Dalam buku Ecocide, Memutus Impunitas Korporasi yang dirilis Walhi dan Yayasan Tifa tercatat bahwa industri ekstraktif telah menyimpangkan sekitar 29% lahan bumi, 6% lainnya dikategorikan mengalami penggurunan parah. Hutan tropis yang mencakup 6% luas permukaan kini musnah 7,6 juta hingga 10 juta hektare per tahun.

Bahkan, di tengah pandemi, Conservation International mencatat bahwa peningkatan jumlah perburuan, penyelundupan binatang liar, pembalakan, dan penambangan liar di seluruh dunia ternyata terus terjadi.

Di tengah kegagalan manusia mempertahankan keseimbangan lingkungan hidup, penyakit-penyakit baru bermunculan. Kurang lebih 60% dari seluruh penyakit menular yang mempengaruhi manusia berasal dari hewan.

Hasrat jelajah manusia yang dilengkapi teknologi teranyar memaksa satwa liar bergeser ke tempat-tempat baru. Di tempat baru, mereka berinteraksi dengan spesies yang baru dikenalnya. Pertemuan itu, juga pertemuan dengan manusia, tanpa disadari membuat virus-virus yang tidak kelihatan berevolusi dengan sangat cepat.

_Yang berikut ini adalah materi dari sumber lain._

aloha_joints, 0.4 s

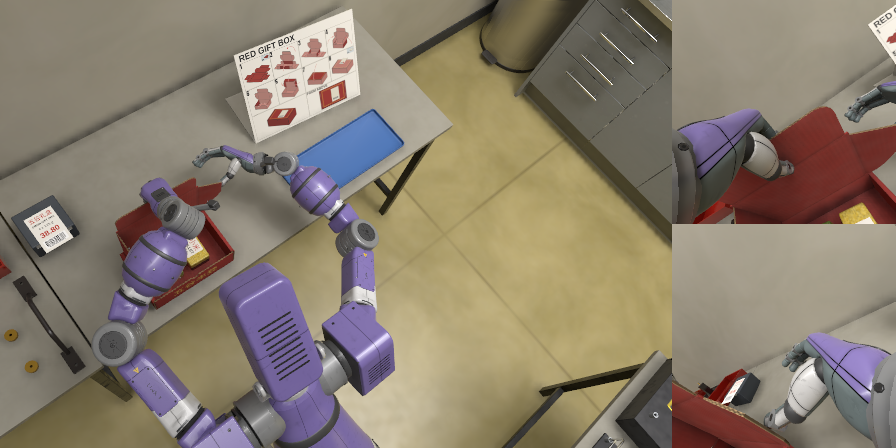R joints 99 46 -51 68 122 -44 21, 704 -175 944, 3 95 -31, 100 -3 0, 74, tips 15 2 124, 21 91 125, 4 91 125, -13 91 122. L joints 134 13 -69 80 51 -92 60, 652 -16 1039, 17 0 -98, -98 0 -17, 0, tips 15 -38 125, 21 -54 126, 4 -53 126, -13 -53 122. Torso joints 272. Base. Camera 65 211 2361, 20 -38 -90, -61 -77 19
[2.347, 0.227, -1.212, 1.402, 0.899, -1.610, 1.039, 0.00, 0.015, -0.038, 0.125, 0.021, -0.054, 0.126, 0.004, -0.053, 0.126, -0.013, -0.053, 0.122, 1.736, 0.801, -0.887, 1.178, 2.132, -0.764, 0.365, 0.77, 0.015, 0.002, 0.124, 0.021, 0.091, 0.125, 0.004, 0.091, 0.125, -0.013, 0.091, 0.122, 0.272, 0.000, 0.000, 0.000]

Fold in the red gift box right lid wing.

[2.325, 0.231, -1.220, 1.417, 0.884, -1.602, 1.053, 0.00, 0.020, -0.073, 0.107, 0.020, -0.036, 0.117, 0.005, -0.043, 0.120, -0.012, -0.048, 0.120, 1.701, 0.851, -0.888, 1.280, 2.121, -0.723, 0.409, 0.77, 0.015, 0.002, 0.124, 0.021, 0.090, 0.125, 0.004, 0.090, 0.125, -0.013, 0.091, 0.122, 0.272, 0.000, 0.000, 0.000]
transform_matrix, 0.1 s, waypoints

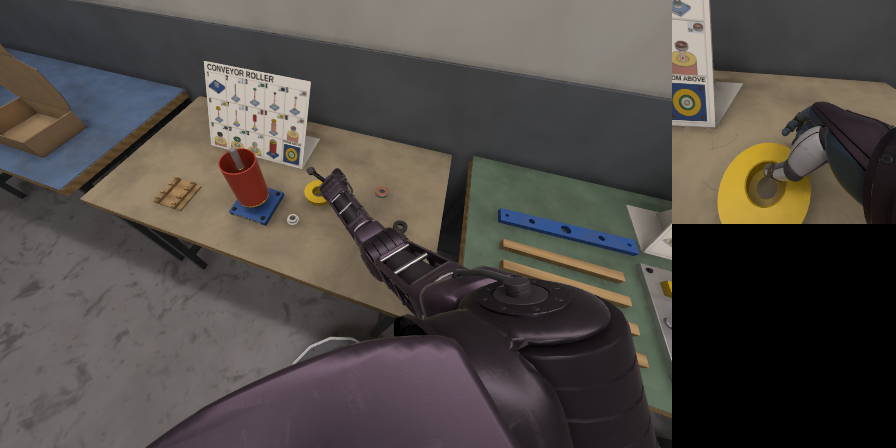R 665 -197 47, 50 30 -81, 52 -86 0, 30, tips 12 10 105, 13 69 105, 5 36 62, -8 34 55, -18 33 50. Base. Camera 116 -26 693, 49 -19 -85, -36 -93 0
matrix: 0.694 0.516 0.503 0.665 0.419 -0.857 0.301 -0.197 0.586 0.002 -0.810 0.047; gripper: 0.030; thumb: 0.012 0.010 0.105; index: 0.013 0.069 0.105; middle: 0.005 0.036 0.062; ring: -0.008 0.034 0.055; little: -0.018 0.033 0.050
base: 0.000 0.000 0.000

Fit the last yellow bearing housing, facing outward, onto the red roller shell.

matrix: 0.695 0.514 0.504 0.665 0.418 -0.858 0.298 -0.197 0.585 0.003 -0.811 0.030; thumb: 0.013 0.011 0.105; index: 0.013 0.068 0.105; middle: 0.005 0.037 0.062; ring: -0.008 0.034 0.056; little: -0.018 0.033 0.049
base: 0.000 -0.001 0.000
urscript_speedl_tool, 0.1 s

Alhasil, ekosida adalah bumerang bagi eksistensi manusia di muka bumi.

Memahami dan mengakui kaitan antara penyakit dengan ekosida seharusnya membantu manusia untuk minimal, survive aja dulu. Sementara itu, pelan-pelan manusia bisa mengembalikan segala sesuatu pada porsinya masing-masing.

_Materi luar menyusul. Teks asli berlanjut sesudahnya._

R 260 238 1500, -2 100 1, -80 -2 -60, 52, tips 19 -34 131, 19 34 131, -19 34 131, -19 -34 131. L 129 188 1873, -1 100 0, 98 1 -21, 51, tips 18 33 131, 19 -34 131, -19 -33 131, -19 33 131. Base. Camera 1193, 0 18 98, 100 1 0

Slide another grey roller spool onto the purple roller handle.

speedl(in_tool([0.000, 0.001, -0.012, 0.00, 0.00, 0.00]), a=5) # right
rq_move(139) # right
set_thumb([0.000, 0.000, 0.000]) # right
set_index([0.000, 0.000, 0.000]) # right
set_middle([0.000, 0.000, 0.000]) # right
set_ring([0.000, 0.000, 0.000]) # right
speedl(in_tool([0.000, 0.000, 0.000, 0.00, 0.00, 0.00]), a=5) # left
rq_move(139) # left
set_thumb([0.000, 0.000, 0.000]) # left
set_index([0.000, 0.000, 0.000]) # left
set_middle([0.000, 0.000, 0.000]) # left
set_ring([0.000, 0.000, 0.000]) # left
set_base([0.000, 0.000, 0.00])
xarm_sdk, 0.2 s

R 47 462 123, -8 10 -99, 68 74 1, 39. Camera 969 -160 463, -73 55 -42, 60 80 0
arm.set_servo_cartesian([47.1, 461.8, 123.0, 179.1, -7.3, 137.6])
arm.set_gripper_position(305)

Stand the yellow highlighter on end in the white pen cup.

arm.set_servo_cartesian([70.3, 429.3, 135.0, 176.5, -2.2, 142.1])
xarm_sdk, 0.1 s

Pandemi mengingatkan bahwa banyak hal yang terjadi di luar sana – yang kita pikir tidak ada hubungannya dengan kita sama sekali – ternyata berpengaruh besar bagi hidup sehari-hari. Sebaliknya, ada hal-hal sederhana yang bisa manusia upayakan – yang kita pikir tidak ada hubungannya dengan situasi global – ternyata bisa membantu. Misalnya reboisasi, melindungi habitat di sekitar sungai, pengembangan kerja kehutanan di perkotaan, atau sekadar menjadi tukang kritik kebijakan pemerintah – apalagi di momen umbar janji as known as kampanye.

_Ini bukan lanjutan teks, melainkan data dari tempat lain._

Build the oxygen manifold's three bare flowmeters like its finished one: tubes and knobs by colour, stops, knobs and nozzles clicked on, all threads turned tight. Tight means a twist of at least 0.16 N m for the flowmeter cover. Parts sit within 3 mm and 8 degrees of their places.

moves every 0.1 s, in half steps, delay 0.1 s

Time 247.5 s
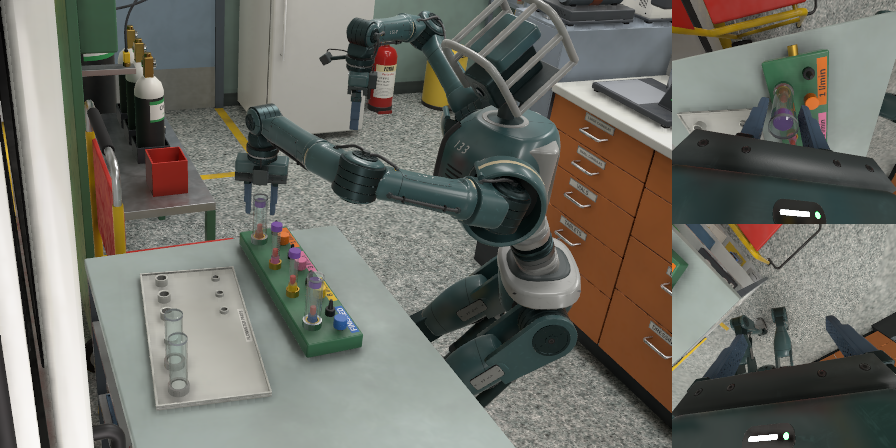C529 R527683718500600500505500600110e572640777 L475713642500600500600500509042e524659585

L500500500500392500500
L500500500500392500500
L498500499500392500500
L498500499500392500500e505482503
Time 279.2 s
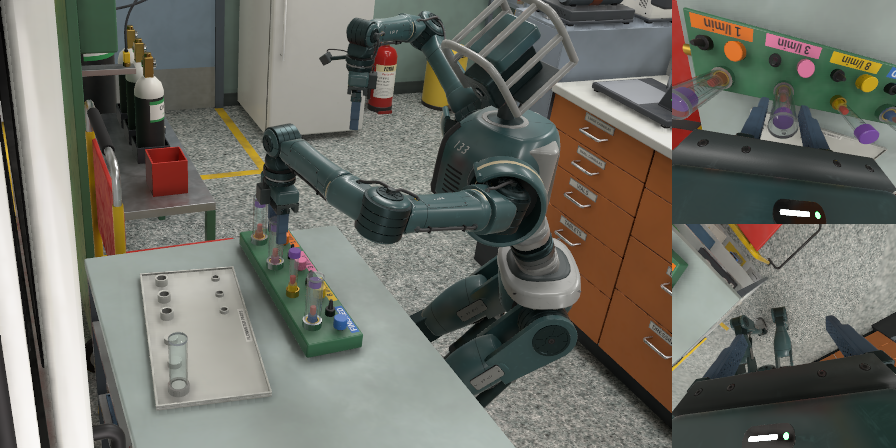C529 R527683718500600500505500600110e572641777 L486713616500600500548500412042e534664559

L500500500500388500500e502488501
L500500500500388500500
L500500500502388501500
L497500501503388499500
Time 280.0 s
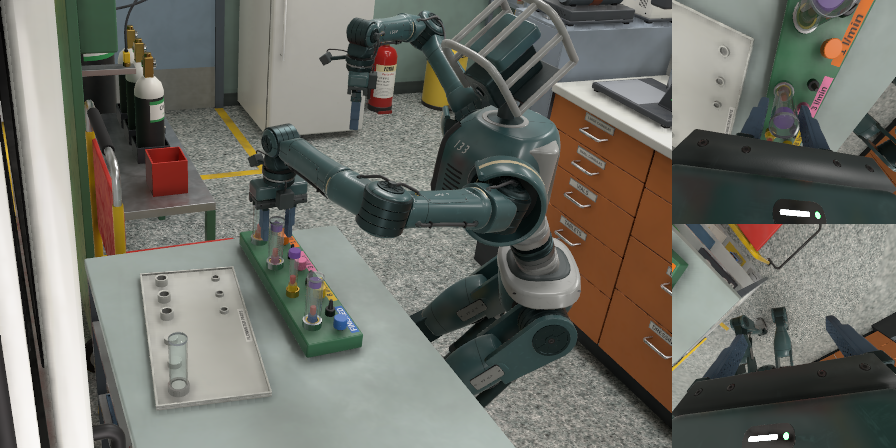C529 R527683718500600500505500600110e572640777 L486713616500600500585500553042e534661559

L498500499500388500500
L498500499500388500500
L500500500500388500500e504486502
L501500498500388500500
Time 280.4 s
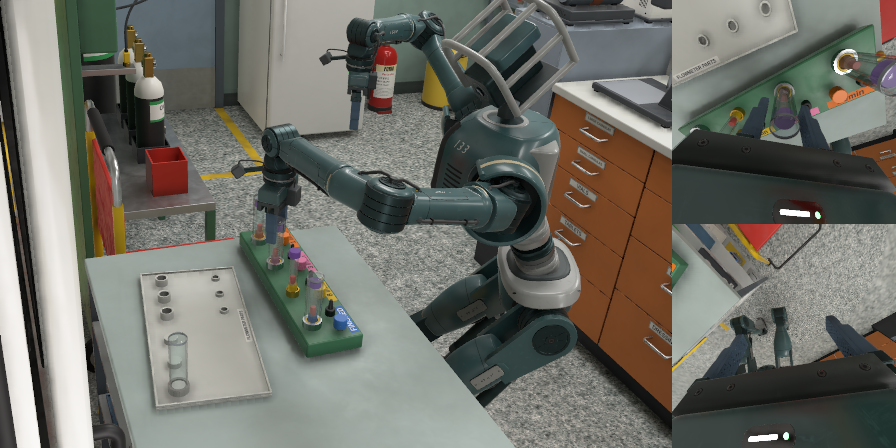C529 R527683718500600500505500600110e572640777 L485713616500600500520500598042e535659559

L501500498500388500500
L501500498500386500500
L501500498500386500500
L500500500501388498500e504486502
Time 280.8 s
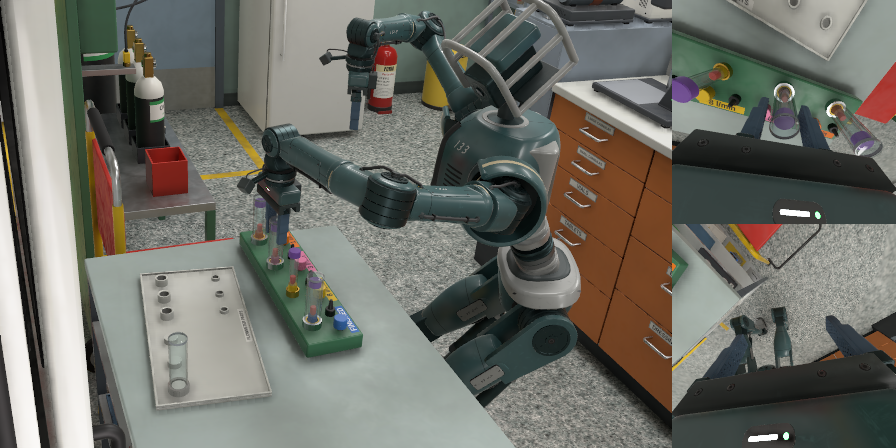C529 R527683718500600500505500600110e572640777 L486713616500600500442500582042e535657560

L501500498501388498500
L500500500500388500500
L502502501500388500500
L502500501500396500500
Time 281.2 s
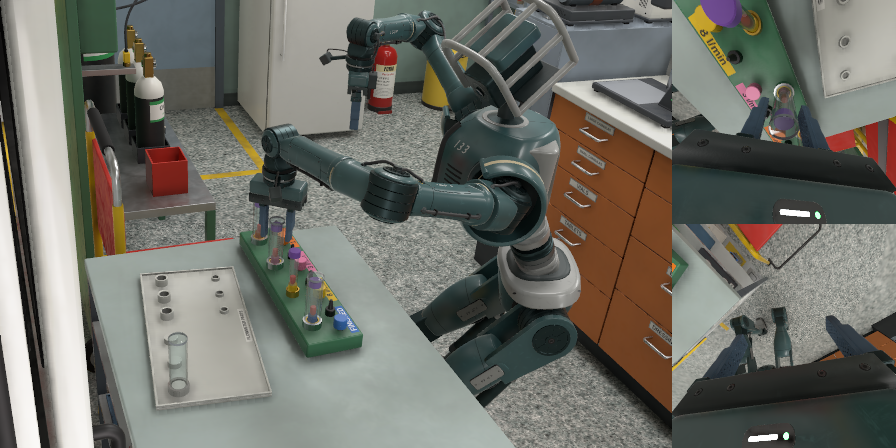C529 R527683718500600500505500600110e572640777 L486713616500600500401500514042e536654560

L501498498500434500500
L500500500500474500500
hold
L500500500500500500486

Tentu saja, seluruh upaya dan kerja itu tidak bisa dilakukan dalam waktu singkat – sebutlah 5 atau bahkan 10 tahun saja. Kerja itu kelak masih harus diemban anak-cucu generasi saya. Butuh waktu supaya anak saya mengerti bahwa jika ia tidak main lempar batu ke got, maka serangga-serangga di dalamnya tidak akan menyerangnya. Butuh waktu panjang dan kelapangan hati supaya umat manusia paham bahwa penyakit itu bukan sekadar pemberian tiba-tiba dari semesta; bukan tanpa campur tangan umat manusia; bukan karena semesta sedang iseng bercanda.

Di Indonesia, ratusan ribu orang telah terpapar Covid-19. Di dalam kungkungan benteng pandemi, saya semakin intens melamun, berharap bisa segera bebas melawat alam liar lagi.